SHORTEN: Yes, I do. You know, we’ve seen the dreadful news that a senior office bearer of the Liberal Party has allegedly taken $1.5 million or more of money. Now, if some of this is taxpayer funded money then the Liberal Party has an obligation to explain to Australians about the use of taxpayer money, if some of this has been defrauded. I also think these people need to explain within the senior ranks of the Liberal Party what they knew; were they aware and could they have prevented this; and what steps they put in place; were there early warning signs of this problem and what did they do about it?
JOURNALIST: Mr Shorten are you going to take some form of IR reform in regards to construction sites to the election? You alluded to it yesterday in a speech but we’re just looking for some specifics.
SHORTEN: Certainly Labor will have a policy – sensible policy on industrial relations before the next election. What I said yesterday at the national summit organised by The Australian Financial Review and The Australian is that we need to be – there needs to be a national focus, a united national effort to lift productivity and to lift growth in this country. A Labor administration that I lead, if we were privileged to be elected, will look at several areas which a Labor Government would work on to improve productivity, to improve growth, to improve the output of goods and services and jobs to make sure that we are a fairer country and to make sure that the quality of our life as it goes along is improving.
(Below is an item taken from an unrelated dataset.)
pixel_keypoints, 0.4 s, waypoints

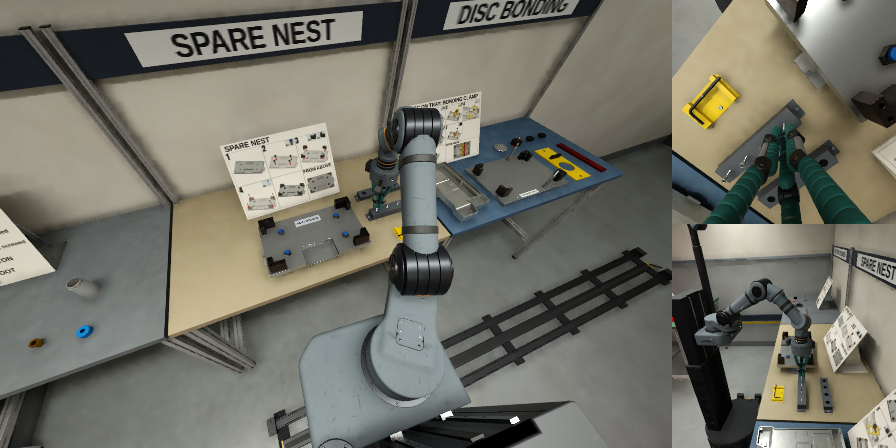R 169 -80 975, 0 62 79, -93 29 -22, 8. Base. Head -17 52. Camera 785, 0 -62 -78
Now we would do that by improving universities, not making it more expensive for kids to go to university. We would tackle climate change which is going to provide us opportunities in the future; I cannot believe the Government and Mr Abbott keep refusing to talk about renewable energy. They treat it as if it’s the enemy not the solution, and of course workplace relations along with education and health, taxation and infrastructure are important areas.
When it comes to workplace relations, I’ve got over 20 years of experience in the real world, and I understand that workplaces work best when you have cooperation and harmony. Now, periodically, you’ve got a Government and we have one at the moment in power, which is very ideological, they’re very extreme people in this Government. They get hung up when workers get wage rises, they seem to think somehow that’s not the way to go. They want to swing the pendulum of workplace relations where employees have very little security and very little say over their work. Now I happen to think that in construction and major projects there is opportunity with this – that’s contrasted with this current government who always wants to fight with unions – to build cooperation and I think there are measures which we can talk about for the next election. I think there is a greater role to encourage women into construction. There’s a greater role to make sure that our apprenticeship is working so that apprentices aren’t dropping out and that they’re getting quality training. I think there is an opportunity to improve the access to apprenticeship and training for adult apprentices. Safety and construction is always a constant battle so we’ve got to make sure that we have safer worksites. We’ve also got to make sure that when there are industrial arrangements in place that they’re respected. Now that’s the way you do things, it’s not – this country, we’re only 24 million people. we can’t constantly be fighting each other. Mr Abbott wakes up in the morning and you get a sense that he’s looking for someone new to have a fight with. That is not the future of workplace relations. Thanks, everyone.